本文选择了耐蚀、耐疲劳、导热性良好的CuCo2Be合金作为结晶器内套的基体材料,并对其进行热处理;合理设计了多涂层结构,选用高温耐磨的Cr3C2-NiCr作为工作层,NiAl为打底层,来提高界面结合强度,以及过渡工作层与基体材料热膨胀系数差异;运用等离子喷涂技术,在基体试样表面分别制备了厚度大于0.3mm的Cr3C2-NiCr涂层、NiAl打底层、Cr3C2-NiCr/NiAl复合涂层。通过试验,优化了三种涂层的喷涂参数,运用SEM、EDS、XRD等系统分析研究了三种涂层的组成、显微结构、形貌、界面行为及成形机理;并对最佳工艺参数下制备的三种涂层进行高温热震试验,研究对比了Cr3C2-NiCr/NiAl复合涂层与Cr3C2-NiCr涂层冷热疲劳寿命的差异及涂层的失效机理;并通过摩擦磨损试验研究了涂层摩擦磨损性能与喷涂工艺参数之间的变化规律,以及涂层在不同温度下摩擦磨损失效机理。研究并建立了涂层的组织、性能、成形机理与喷涂工艺之间的关系规律,以期确定最佳的喷涂工艺制备高性能使用寿命长的涂层,本试验研究结果将对结晶器用铜材的表面改性及后续的服役条件控制提供科学依据。
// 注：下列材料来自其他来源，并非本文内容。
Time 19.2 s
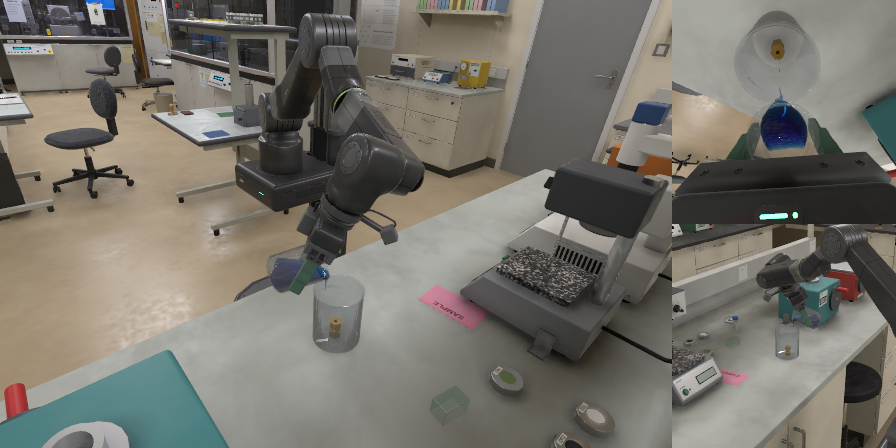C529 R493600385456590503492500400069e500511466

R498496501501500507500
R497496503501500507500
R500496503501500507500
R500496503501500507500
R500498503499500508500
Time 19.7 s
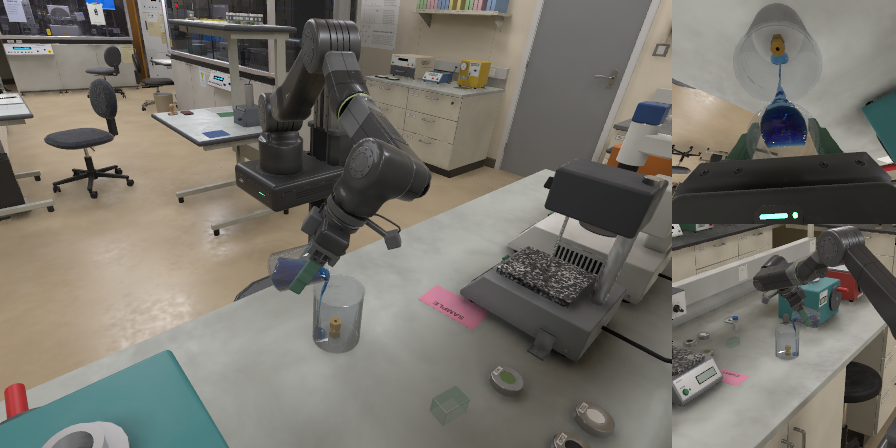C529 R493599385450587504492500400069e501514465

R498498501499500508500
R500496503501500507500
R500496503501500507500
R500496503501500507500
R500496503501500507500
通过研究得出如下结论:优化后的三种涂层的喷涂工艺为:Cr3C2-NiCr涂层喷涂工艺及因素影响规律:功率(20kw)>送粉速率(18g.min-1)>主气流量(58L·min-1)>喷涂距离(95mm),在此条件制备的涂层结合强度为:43MPa; NiAl涂层喷涂工艺及因素影响规律:功率(20kw)>喷涂距离(90mm)>送粉速率(25g·min-1)>主气流量(61L.min1)。在此工艺条件下制备的NiAl涂层的结合强度为:48MPa;Cr3C2-NiCr/NiAl复合涂层喷涂工艺及因素影响规律:功率(22kw)>喷涂距离(100mm)>主气流量(64L·mm1)>送粉速率30·min-1)。在此条件下制备的复合涂层的结合强度为:47MPa。通过DTA验证了NiAl复合粉末在600℃C至671.8℃发生两次放热反应,结合XRD分析得知在此温度涂层中生成了AlNi3、Al3Ni2、AINi相。通过SEM分析可知三种涂层界面结合紧密,涂层致密呈现连续层状分布,工作层中有Cr23C6,Cr7C3,Cr3C2硬质相,打底层中有角状镍铝化合物;XRD分析了三种涂层不同层深处的物相表明:Cr3C2-NiCr涂层主要由Cr23C6, Cr7C3, Cr3C2, NiCr非晶相组成;NiAl涂层外表面主要由镍、铝单相组成,接近界面处检测到Cu3Al2、Cu0.81Ni0.19、Al1.1Ni0.9等化合物相。Cr3C2-NiCr/NiAl工作层与打底层界面处生成了AlCr2, Cr3Ni2,在接近界面0.05mm处存在Al2Cu、Cu0.81Ni0.19、Al1.1Ni0.9等相,结合EDS分析可知三种涂层与基体的结合以机械锚合为主,而在打底层与基体、工作层与打底层之间存在一定的元素扩散形成了微冶金结合。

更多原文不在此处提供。